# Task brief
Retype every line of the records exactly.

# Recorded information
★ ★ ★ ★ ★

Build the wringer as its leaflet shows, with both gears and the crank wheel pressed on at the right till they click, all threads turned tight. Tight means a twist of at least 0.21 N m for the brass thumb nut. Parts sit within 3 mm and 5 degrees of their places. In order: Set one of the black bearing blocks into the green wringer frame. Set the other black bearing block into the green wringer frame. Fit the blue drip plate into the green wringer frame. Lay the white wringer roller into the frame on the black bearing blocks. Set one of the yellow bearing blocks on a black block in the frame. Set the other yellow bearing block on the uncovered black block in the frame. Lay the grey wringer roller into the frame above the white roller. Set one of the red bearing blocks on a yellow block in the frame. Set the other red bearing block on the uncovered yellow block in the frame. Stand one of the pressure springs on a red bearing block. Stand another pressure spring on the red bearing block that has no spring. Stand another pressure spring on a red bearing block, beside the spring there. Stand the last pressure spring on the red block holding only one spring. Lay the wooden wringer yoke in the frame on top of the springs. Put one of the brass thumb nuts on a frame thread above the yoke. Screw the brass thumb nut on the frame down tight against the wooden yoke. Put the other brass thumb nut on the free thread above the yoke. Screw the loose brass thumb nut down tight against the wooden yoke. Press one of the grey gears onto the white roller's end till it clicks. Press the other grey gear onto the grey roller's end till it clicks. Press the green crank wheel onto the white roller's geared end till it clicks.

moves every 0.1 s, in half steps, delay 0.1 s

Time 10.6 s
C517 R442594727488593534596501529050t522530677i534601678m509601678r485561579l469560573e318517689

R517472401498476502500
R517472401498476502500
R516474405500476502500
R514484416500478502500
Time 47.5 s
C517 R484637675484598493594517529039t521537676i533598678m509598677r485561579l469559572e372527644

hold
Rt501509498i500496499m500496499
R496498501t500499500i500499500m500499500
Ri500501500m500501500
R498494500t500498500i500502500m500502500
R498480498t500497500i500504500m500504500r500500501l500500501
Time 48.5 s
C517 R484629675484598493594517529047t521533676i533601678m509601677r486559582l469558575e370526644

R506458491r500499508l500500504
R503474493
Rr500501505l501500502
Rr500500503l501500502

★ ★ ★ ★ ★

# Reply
Build the wringer as its leaflet shows, with both gears and the crank wheel pressed on at the right till they click, all threads turned tight. Tight means a twist of at least 0.21 N m for the brass thumb nut. Parts sit within 3 mm and 5 degrees of their places. In order: Set one of the black bearing blocks into the green wringer frame. Set the other black bearing block into the green wringer frame. Fit the blue drip plate into the green wringer frame. Lay the white wringer roller into the frame on the black bearing blocks. Set one of the yellow bearing blocks on a black block in the frame. Set the other yellow bearing block on the uncovered black block in the frame. Lay the grey wringer roller into the frame above the white roller. Set one of the red bearing blocks on a yellow block in the frame. Set the other red bearing block on the uncovered yellow block in the frame. Stand one of the pressure springs on a red bearing block. Stand another pressure spring on the red bearing block that has no spring. Stand another pressure spring on a red bearing block, beside the spring there. Stand the last pressure spring on the red block holding only one spring. Lay the wooden wringer yoke in the frame on top of the springs. Put one of the brass thumb nuts on a frame thread above the yoke. Screw the brass thumb nut on the frame down tight against the wooden yoke. Put the other brass thumb nut on the free thread above the yoke. Screw the loose brass thumb nut down tight against the wooden yoke. Press one of the grey gears onto the white roller's end till it clicks. Press the other grey gear onto the grey roller's end till it clicks. Press the green crank wheel onto the white roller's geared end till it clicks.

moves every 0.1 s, in half steps, delay 0.1 s

Time 10.6 s
C517 R442594727488593534596501529050t522530677i534601678m509601678r485561579l469560573e318517689

R517472401498476502500
R517472401498476502500
R516474405500476502500
R514484416500478502500
Time 47.5 s
C517 R484637675484598493594517529039t521537676i533598678m509598677r485561579l469559572e372527644

hold
Rt501509498i500496499m500496499
R496498501t500499500i500499500m500499500
Ri500501500m500501500
R498494500t500498500i500502500m500502500
R498480498t500497500i500504500m500504500r500500501l500500501
Time 48.5 s
C517 R484629675484598493594517529047t521533676i533601678m509601677r486559582l469558575e370526644

R506458491r500499508l500500504
R503474493
Rr500501505l501500502
Rr500500503l501500502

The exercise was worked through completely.